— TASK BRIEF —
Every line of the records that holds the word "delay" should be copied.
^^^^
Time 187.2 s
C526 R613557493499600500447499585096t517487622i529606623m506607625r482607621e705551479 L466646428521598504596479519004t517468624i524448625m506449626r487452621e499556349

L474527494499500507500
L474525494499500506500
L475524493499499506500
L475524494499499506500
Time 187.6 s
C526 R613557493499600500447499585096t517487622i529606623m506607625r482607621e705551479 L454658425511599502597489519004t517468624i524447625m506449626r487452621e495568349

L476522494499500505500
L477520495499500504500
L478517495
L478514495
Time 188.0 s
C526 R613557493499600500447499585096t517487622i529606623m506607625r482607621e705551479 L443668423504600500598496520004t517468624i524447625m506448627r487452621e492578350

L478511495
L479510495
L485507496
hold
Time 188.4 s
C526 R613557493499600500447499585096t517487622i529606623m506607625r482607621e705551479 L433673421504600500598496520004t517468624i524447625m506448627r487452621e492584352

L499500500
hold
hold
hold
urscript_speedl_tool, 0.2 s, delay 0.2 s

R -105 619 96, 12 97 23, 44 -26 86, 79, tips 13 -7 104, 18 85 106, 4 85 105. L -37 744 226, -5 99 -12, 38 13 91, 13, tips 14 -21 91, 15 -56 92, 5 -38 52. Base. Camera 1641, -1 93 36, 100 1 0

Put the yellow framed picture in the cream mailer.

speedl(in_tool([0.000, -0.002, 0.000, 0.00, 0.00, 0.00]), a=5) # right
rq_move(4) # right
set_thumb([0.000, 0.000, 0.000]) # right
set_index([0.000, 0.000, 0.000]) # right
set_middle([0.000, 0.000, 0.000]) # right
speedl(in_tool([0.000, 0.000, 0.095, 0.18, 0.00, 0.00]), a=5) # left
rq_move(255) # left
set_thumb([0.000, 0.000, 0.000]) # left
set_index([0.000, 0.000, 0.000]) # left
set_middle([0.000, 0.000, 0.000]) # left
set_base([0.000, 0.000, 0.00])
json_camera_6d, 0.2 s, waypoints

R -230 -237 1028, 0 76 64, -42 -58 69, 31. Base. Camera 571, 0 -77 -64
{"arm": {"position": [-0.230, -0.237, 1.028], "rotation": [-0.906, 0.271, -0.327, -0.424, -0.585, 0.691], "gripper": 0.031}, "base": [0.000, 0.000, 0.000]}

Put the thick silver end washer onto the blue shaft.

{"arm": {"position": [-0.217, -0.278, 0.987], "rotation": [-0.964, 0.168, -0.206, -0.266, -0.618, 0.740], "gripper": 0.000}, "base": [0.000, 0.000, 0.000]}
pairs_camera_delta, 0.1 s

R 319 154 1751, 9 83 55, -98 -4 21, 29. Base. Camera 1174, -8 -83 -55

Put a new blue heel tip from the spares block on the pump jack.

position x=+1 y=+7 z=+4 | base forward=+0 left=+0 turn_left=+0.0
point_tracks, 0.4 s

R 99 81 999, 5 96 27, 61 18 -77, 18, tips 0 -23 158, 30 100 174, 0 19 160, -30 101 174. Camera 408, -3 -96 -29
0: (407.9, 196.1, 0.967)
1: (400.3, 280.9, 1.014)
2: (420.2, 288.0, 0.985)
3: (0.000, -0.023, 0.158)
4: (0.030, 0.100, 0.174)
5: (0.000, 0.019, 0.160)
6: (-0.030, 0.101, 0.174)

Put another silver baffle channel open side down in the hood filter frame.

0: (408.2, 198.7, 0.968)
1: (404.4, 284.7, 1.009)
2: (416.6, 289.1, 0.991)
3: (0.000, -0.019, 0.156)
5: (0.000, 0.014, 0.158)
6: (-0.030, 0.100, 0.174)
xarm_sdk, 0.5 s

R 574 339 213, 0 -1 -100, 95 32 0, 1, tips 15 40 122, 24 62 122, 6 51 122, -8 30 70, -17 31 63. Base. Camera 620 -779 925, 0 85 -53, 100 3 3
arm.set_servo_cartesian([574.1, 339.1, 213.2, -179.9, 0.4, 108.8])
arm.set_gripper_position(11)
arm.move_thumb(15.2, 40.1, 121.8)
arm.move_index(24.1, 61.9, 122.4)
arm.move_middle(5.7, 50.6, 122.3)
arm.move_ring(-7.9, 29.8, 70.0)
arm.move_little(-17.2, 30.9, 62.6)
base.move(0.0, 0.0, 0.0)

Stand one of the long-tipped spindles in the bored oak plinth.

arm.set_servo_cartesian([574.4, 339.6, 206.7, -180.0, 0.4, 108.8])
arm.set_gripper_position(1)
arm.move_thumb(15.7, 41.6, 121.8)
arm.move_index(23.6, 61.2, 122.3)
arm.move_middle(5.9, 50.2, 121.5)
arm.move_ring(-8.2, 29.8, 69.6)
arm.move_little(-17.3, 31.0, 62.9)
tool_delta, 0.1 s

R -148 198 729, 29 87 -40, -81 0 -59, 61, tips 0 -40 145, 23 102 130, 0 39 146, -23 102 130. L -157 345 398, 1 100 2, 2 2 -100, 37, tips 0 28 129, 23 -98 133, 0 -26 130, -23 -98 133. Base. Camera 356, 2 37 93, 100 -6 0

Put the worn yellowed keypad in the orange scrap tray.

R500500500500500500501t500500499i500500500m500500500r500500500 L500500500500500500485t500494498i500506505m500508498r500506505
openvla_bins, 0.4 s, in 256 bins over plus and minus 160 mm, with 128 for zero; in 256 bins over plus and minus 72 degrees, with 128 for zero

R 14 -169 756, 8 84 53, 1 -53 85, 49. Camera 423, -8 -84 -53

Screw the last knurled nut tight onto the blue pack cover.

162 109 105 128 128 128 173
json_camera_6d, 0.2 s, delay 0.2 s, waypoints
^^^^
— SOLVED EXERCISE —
urscript_speedl_tool, 0.2 s, delay 0.2 s
json_camera_6d, 0.2 s, delay 0.2 s, waypoints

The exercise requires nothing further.